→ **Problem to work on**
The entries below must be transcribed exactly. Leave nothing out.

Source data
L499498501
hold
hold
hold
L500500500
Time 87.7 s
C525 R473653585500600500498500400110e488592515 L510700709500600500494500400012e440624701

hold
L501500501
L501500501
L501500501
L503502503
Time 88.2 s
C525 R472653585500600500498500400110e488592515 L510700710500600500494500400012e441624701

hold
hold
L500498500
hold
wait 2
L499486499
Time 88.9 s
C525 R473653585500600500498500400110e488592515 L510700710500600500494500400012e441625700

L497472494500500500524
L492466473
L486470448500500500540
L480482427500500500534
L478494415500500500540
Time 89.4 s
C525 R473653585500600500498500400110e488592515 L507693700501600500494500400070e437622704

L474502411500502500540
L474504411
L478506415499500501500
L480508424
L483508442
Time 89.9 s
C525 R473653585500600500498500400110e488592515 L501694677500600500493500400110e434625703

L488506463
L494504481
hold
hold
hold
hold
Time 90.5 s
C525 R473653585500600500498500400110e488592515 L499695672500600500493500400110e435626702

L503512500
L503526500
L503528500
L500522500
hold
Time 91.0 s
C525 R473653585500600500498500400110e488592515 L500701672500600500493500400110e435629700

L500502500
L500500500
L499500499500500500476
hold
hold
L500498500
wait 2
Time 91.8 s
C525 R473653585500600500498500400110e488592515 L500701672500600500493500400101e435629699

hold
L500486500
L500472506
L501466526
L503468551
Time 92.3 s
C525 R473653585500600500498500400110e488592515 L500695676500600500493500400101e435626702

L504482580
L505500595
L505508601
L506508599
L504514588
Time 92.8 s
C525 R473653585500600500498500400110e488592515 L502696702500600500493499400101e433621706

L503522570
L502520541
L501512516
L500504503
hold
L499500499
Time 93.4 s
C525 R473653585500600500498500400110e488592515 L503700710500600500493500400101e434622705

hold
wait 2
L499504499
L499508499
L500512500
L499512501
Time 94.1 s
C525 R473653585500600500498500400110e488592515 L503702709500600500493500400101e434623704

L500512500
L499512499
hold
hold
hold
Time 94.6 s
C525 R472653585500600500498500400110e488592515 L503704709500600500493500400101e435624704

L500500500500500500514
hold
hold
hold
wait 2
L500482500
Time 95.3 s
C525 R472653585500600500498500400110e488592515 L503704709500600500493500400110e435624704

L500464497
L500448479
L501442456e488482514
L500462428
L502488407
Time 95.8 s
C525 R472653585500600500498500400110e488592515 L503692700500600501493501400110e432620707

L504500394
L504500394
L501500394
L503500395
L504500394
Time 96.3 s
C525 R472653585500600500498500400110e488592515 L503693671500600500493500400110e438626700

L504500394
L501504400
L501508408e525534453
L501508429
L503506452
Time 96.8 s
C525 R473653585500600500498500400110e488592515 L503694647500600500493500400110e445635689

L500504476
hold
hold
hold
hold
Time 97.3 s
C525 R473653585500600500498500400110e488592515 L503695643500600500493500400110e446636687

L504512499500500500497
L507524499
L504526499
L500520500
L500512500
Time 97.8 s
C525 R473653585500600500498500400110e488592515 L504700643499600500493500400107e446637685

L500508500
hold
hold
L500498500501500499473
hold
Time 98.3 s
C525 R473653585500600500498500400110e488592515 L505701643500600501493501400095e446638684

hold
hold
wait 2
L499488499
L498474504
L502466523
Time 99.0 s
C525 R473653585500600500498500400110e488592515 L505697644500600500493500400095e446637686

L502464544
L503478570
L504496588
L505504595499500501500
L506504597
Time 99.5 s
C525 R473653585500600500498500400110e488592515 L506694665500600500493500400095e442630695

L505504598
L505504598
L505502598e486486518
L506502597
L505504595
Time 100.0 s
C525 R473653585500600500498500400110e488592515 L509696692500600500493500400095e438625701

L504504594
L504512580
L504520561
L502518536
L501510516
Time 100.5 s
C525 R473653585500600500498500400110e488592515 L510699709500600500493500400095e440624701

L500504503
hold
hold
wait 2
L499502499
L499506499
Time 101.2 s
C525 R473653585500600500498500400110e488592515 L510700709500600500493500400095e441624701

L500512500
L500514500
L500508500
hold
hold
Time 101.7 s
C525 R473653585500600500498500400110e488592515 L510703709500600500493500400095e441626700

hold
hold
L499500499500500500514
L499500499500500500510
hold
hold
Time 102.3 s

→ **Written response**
L499498501
hold
hold
hold
L500500500
Time 87.7 s
C525 R473653585500600500498500400110e488592515 L510700709500600500494500400012e440624701

hold
L501500501
L501500501
L501500501
L503502503
Time 88.2 s
C525 R472653585500600500498500400110e488592515 L510700710500600500494500400012e441624701

hold
hold
L500498500
hold
wait 2
L499486499
Time 88.9 s
C525 R473653585500600500498500400110e488592515 L510700710500600500494500400012e441625700

L497472494500500500524
L492466473
L486470448500500500540
L480482427500500500534
L478494415500500500540
Time 89.4 s
C525 R473653585500600500498500400110e488592515 L507693700501600500494500400070e437622704

L474502411500502500540
L474504411
L478506415499500501500
L480508424
L483508442
Time 89.9 s
C525 R473653585500600500498500400110e488592515 L501694677500600500493500400110e434625703

L488506463
L494504481
hold
hold
hold
hold
Time 90.5 s
C525 R473653585500600500498500400110e488592515 L499695672500600500493500400110e435626702

L503512500
L503526500
L503528500
L500522500
hold
Time 91.0 s
C525 R473653585500600500498500400110e488592515 L500701672500600500493500400110e435629700

L500502500
L500500500
L499500499500500500476
hold
hold
L500498500
wait 2
Time 91.8 s
C525 R473653585500600500498500400110e488592515 L500701672500600500493500400101e435629699

hold
L500486500
L500472506
L501466526
L503468551
Time 92.3 s
C525 R473653585500600500498500400110e488592515 L500695676500600500493500400101e435626702

L504482580
L505500595
L505508601
L506508599
L504514588
Time 92.8 s
C525 R473653585500600500498500400110e488592515 L502696702500600500493499400101e433621706

L503522570
L502520541
L501512516
L500504503
hold
L499500499
Time 93.4 s
C525 R473653585500600500498500400110e488592515 L503700710500600500493500400101e434622705

hold
wait 2
L499504499
L499508499
L500512500
L499512501
Time 94.1 s
C525 R473653585500600500498500400110e488592515 L503702709500600500493500400101e434623704

L500512500
L499512499
hold
hold
hold
Time 94.6 s
C525 R472653585500600500498500400110e488592515 L503704709500600500493500400101e435624704

L500500500500500500514
hold
hold
hold
wait 2
L500482500
Time 95.3 s
C525 R472653585500600500498500400110e488592515 L503704709500600500493500400110e435624704

L500464497
L500448479
L501442456e488482514
L500462428
L502488407
Time 95.8 s
C525 R472653585500600500498500400110e488592515 L503692700500600501493501400110e432620707

L504500394
L504500394
L501500394
L503500395
L504500394
Time 96.3 s
C525 R472653585500600500498500400110e488592515 L503693671500600500493500400110e438626700

L504500394
L501504400
L501508408e525534453
L501508429
L503506452
Time 96.8 s
C525 R473653585500600500498500400110e488592515 L503694647500600500493500400110e445635689

L500504476
hold
hold
hold
hold
Time 97.3 s
C525 R473653585500600500498500400110e488592515 L503695643500600500493500400110e446636687

L504512499500500500497
L507524499
L504526499
L500520500
L500512500
Time 97.8 s
C525 R473653585500600500498500400110e488592515 L504700643499600500493500400107e446637685

L500508500
hold
hold
L500498500501500499473
hold
Time 98.3 s
C525 R473653585500600500498500400110e488592515 L505701643500600501493501400095e446638684

hold
hold
wait 2
L499488499
L498474504
L502466523
Time 99.0 s
C525 R473653585500600500498500400110e488592515 L505697644500600500493500400095e446637686

L502464544
L503478570
L504496588
L505504595499500501500
L506504597
Time 99.5 s
C525 R473653585500600500498500400110e488592515 L506694665500600500493500400095e442630695

L505504598
L505504598
L505502598e486486518
L506502597
L505504595
Time 100.0 s
C525 R473653585500600500498500400110e488592515 L509696692500600500493500400095e438625701

L504504594
L504512580
L504520561
L502518536
L501510516
Time 100.5 s
C525 R473653585500600500498500400110e488592515 L510699709500600500493500400095e440624701

L500504503
hold
hold
wait 2
L499502499
L499506499
Time 101.2 s
C525 R473653585500600500498500400110e488592515 L510700709500600500493500400095e441624701

L500512500
L500514500
L500508500
hold
hold
Time 101.7 s
C525 R473653585500600500498500400110e488592515 L510703709500600500493500400095e441626700

hold
hold
L499500499500500500514
L499500499500500500510
hold
hold
Time 102.3 s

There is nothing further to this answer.